J’oublie souvent et facilement comment j’ai pu faire miennes certaines valeurs. Il m’arrive parfois, d’être capable de le relier à une lecture ou à une citation d’auteur, mais dire quel livre et quel auteur est au delà de mes aptitudes, parce qu’au delà de tout nécessité. Quand une valeur est inscrite en nous, peu importe d’en citer les sources.

  • Vouloir citer ses sources, dans le meilleur des cas, ce serait vouloir rendre à César ce qui appartient à César. Quelle belle illusion que de croire qu’un concept, une valeur morale, pourrait-être la propriété intellectuelle de son auteur. Quelle naïveté que de croire que le nom qu’aura retenu l’Histoire est avec certitude celui du premier qui l’aurait formulé en son esprit ? Quel égarement nous conduit à croire que quiconque pourrait à lui seul être un inventeur alors que celui-ci, sans l’héritage reçu de ceux qui l’ont précédé, sans les diverses interactions qu’il a pu avoir avec différents de ses congénères ainsi qu’avec tout ce qui est, n’aurait jamais pu inventer quoi que ce soit.
  • Vouloir citer ses sources, dans le pire des cas, c’est user de l’argument d’autorité. C’est implicitement avouer qu’il n’a pas intégré ce qu’il énonce et qu’il serait bien en mal d’en donner les fondements, incapable d’argumenter et bien évidemment, le cas échéant, dans l’incapacité de produire la moindre preuve, qu’elle soit factuelle ou le fruit d’une démonstration, fut-elle basée dur des faits, des hypothèses ou des croyances.

Par contre faire une citation bien connue de la plupart de ceux à qui elle est destinée, même si elle n’est pas fidèle littéralement (à quoi bon être fidèle aux mots quand on sait que chacun en aura un entendement qui lui sera propre), peut être un excellent raccourci de substitution à un long discours.

"La Tradition ce n’est pas reproduire à l’identique, génération après génération ce que les Anciens ont conçu, mais assurer la continuité des enseignements en les adaptant aux évolutions, cultures lieux et époque qui en sont le présent"
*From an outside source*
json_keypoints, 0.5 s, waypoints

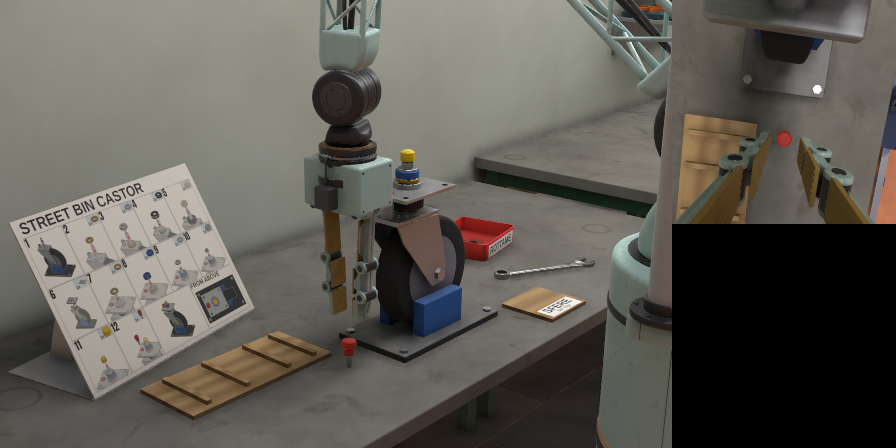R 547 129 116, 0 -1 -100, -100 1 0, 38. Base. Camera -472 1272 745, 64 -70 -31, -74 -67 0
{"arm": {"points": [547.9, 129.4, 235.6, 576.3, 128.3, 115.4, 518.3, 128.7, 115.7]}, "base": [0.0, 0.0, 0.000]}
Toute tradition figée dans une forme définitive est immuable est par définition une tradition morte selon la conception même de la vie et de la mort dans la culture celte et bien d’autres d’ailleurs.

Nous avions déjà fait ce constat il y a 30 ans de cela, je le fais de nouveau aujourd’hui.

Je laisse aux morts le soin d’enterrer les morts, de faire des parodies de messes ou des conférences culturelles magistrales, mais rien de cela n’est celtique ou si peu. Mais là n’est pas l’essentiel. Qui de toute façon peut prétendre être plus celte qu’un autre ? Est-ce un legs du sang ou suffit-il d’avoir été nourri du sol et de la culture qui ont connu l’empreinte forte de cette civilisation ?

Non c’est tout simplement que mon chemin se veut être vivant, migrant de forme en forme pour apprendre à se passer de toute forme. La forme est un moyen et non une finalité et encore moins un fondement.